This is how the US stock market is going to start its fall

Up until September the main driver in the US stock market has been the institutions. Then retail investors started piling in as usual at the tail end of a long rally. The chart above shows recently increasing yields in US Treasury Bonds, which until recently have been desperately low pushing institutions into equities. Now institutions will shift into Treasuries as yields rise based on (1) End or tapering of QE (which the Trump tax cut was supposed to disguise) (2) End of investment by China in Treasuries (due to  a negative view on the Trump tax cut), which means that the Fed will now have to buy most new issues.
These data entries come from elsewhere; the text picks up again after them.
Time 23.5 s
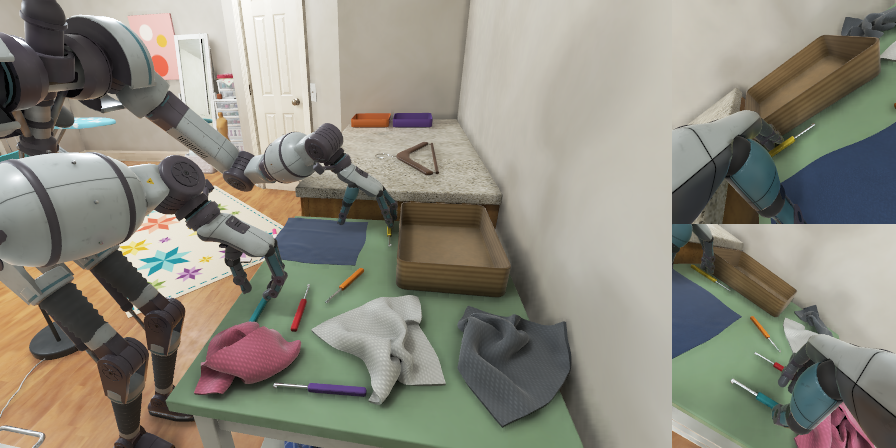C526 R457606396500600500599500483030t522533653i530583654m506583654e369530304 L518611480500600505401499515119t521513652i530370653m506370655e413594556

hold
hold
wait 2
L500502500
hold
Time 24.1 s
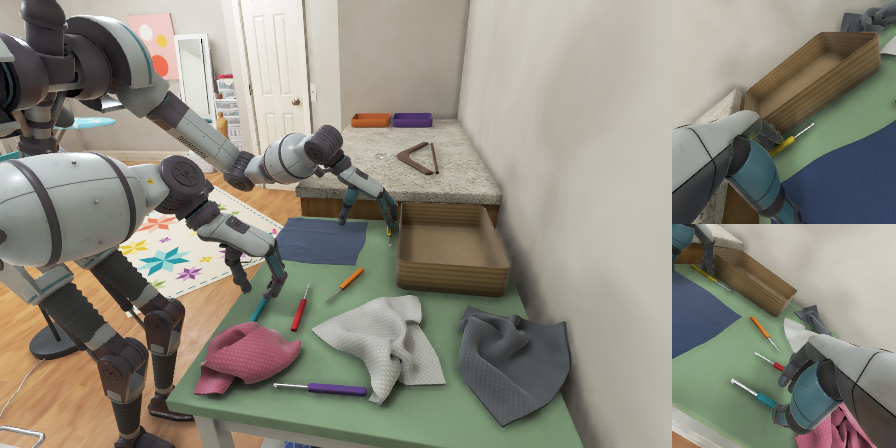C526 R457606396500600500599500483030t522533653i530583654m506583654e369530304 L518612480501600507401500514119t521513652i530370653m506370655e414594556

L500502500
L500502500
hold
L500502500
Note that OFR Annual Report to Congress December 2017 (OFR= US Government office for financial research) on page 12 states that stock market valuations (see Market Risk – valuations, risk premiums) are extremely risky (bright red). Traditionally the Fed Reserve System doesn’t care about retail investor behaviour, merely what happens to the main institutions. This time as they are going to be lumbered with funding the US deficit by themselves ( without China, and which the Trump tax cut has made worse by widening the deficit), thus buying most of the weekly Treasury issues: they are going to want institutional support for the Treasury market.

30th January update: The benchmark 10-year U.S. Treasury yield touched 2.7 percent on Monday and early this morning it returned to that level. The sharp rise in Treasury yields produced a 177 point drop in the Dow Jones Industrial Average yesterday. As of 10:07 a.m. this morning, the Dow had lost an additional 334 points. Many market watchers see even more dangerous headwinds for the stock market if the 10-year Treasury reaches a 3 percent yield.